Блондин во французских одеждах выбрался на мостовую, подчинившись приказам.
— Хотел от меня смыться, тварь, а? — начал Иствудхо, прищурив узенькие глаза.
Светлый парик упал на булыжники.
— Думаю, в этом и заключался план, — улыбнулся я, Уилм Бивер. — А что будет теперь?
ПЯТНАДЦАТАЯ ГЛАВА
Еще о том, что произошло в пятницу (здесь открывается великая, великая ТАЙНА)
Примерно в то же самое время, когда бессвязные удары полудня стали рассыпаться по городу от явно излишнего количества часовых башен, еще один паланкин прибыл на Окстоллз-лейн в Дептфорде, а пассажир, выбравшийся из него, одарил носильщиков щедрыми чаевыми.
— Мятная конфета после вырезки с чесноком — и у вас будет больше клиентов, — посоветовал он.
Приехавший был одет во все черное, шею его закрывал высокий гофрированный воротник, низко на глаза надвинута фетровая шляпа. День обещал быть довольно теплым, и одежда казалась тяжелой и чрезмерно жаркой, но Луи Седарн предпочитал духоту и неудобство разоблачению, за которым неминуемо последовала бы смерть и несколько других неприятностей, которые он с легкостью и в немалых подробностях мог себе вообразить.
Человеку, которым некогда был Седарн, возвращение в Дептфорд, в маленький, но быстрорастущий и процветающий Дептфорд, казалось почти что возвращением домой.
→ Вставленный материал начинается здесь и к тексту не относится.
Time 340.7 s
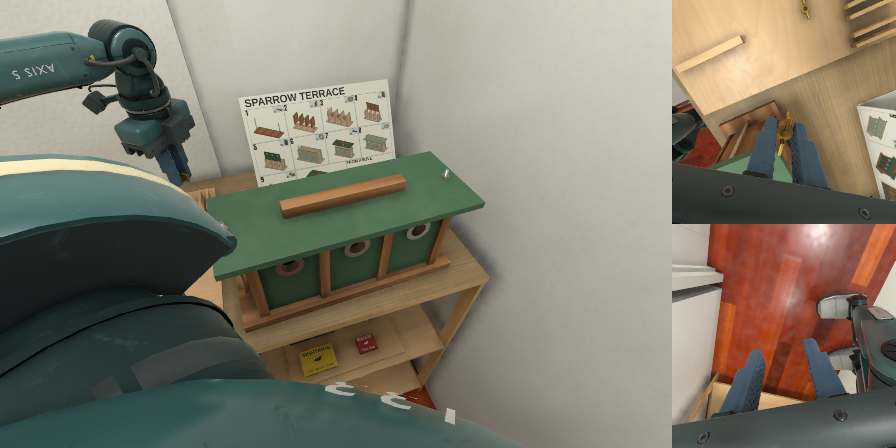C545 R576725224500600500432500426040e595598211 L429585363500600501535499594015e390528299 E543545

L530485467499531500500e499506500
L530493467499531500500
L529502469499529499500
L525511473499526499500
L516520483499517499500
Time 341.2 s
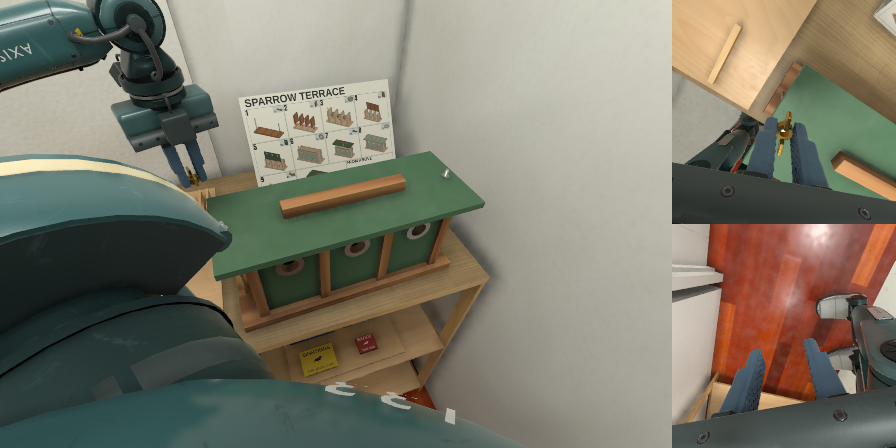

Он долго стоял на мостовой Окстоллз-лейн и наблюдал за суетой вокруг. С первых дней существования Объединенного Флота этот район стал местом обитания шипчандлеров, конопатчиков, трепальщиков пеньки, столяров и прочих представителей профессий, так или иначе причастных к парусному мореплаванию. Часы и рынды возвестили о перерыве на обед, и легионы ремесленников забегали туда-сюда, пробегая через группы моряков в увольнительной. Громкие и резкие, матросы почти бесцельно курсировали по деловитой улице с намерением сменить суровый корабельный режим густой овсянки, приправ из икры кефали и «рыбных дней» на вареную грудинку, мучные радости и пенистый портер. У таверны рядом с Крик-бридж раздавались завывания шарманки, выводящей песню о берегах Гвинеи.